Une stratégie systémique en trois étapes pour réussir une transformation profonde des systèmes par le coaching d’organisations.
Le mieux pour cela est souvent de démarrer avec un PDG ou patron fraichement nommé, mandaté et fortement motivé pour installer une transformation profonde. S’il est bientôt en partance, tout le monde aura compris qu’il s’agit d’une opération cosmétique pour préparer son départ flamboyant, ou d’une tentative tardive de redresser la barre alors que son bilan bien moins favorable est déjà en préparation.

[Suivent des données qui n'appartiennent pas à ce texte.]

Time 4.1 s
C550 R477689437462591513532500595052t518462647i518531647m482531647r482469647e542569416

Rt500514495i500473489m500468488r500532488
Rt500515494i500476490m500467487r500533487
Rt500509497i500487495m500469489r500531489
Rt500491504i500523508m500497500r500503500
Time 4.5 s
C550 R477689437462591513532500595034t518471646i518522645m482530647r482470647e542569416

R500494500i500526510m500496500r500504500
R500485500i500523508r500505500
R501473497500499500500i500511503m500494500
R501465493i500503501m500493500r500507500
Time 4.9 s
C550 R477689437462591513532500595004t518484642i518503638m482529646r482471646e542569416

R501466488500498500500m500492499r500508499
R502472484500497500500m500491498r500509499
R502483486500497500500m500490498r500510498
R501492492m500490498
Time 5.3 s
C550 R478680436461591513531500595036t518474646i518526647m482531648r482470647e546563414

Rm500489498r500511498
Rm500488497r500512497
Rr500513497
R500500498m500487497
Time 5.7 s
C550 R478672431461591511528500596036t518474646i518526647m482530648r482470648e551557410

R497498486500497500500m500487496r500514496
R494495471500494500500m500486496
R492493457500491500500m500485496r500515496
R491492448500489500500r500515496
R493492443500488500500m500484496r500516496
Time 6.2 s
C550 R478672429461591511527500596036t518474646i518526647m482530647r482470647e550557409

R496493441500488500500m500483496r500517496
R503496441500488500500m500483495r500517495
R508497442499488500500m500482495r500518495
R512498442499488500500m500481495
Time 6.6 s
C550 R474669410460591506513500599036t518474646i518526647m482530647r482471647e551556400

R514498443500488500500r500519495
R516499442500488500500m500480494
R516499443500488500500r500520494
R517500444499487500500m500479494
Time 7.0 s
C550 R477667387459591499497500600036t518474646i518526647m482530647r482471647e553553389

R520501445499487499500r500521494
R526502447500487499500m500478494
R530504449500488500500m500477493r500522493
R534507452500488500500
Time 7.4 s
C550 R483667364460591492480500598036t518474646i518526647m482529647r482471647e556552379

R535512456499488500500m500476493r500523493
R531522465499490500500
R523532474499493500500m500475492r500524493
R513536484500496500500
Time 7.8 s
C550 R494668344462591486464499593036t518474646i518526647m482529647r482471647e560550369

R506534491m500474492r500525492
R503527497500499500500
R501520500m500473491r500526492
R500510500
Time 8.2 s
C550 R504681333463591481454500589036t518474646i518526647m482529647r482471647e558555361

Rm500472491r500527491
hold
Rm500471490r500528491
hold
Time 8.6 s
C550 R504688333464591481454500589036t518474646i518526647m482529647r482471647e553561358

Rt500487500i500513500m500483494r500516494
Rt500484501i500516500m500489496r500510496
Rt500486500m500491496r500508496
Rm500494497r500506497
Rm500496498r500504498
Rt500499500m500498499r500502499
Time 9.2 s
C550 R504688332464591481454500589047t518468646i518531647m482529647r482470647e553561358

Les résultats opérationnels stratégiques mesurables souhaités doivent être mis au coeur de l’action de coaching d’organisation. Il s’agira par exemple d’accompagner une fusion, un déménagement conséquent, un redéploiement, une augmentation inhabituelle de résultats financiers, de vente ou de marge opérationnelle, de qualité-client, de réduction générale des coûts ou du turnover, etc. Ce fil conducteur opérationnel doit concerner l’ensemble de l’organisation comme chacune des équipes de direction en présence, et ceci de façon mesurable.
Bien entendu, afin de réaliser ces résultats extraordinaires, les modes opératoires de management, de travail en équipe, de délégation, d’engagement, de prise d’initiative, de prise de décisions et de suivi de leur application, de circulation d’information pertinentes, de qualité de réunions, etc. seront totalement revus au sein de toutes les équipes en présence.
NB : Il est impossible d’espérer des résultats opérationnels mesurables plus performants en continuant de faire la même chose au niveau des processus ou modes opératoires internes.
NB : Il est aussi impossible d’effectuer un changement culturel fondamental s’il n’est pas ancré dans l’activité opérationnelle du système.
Par conséquent les coachs d'organisations sortent ici du discours éminemment conservateur de la culture top-down, centré soit sur le développement de la culture d'entreprise et les relations, soit sur l'amélioration des résultats opérationnels chiffrés.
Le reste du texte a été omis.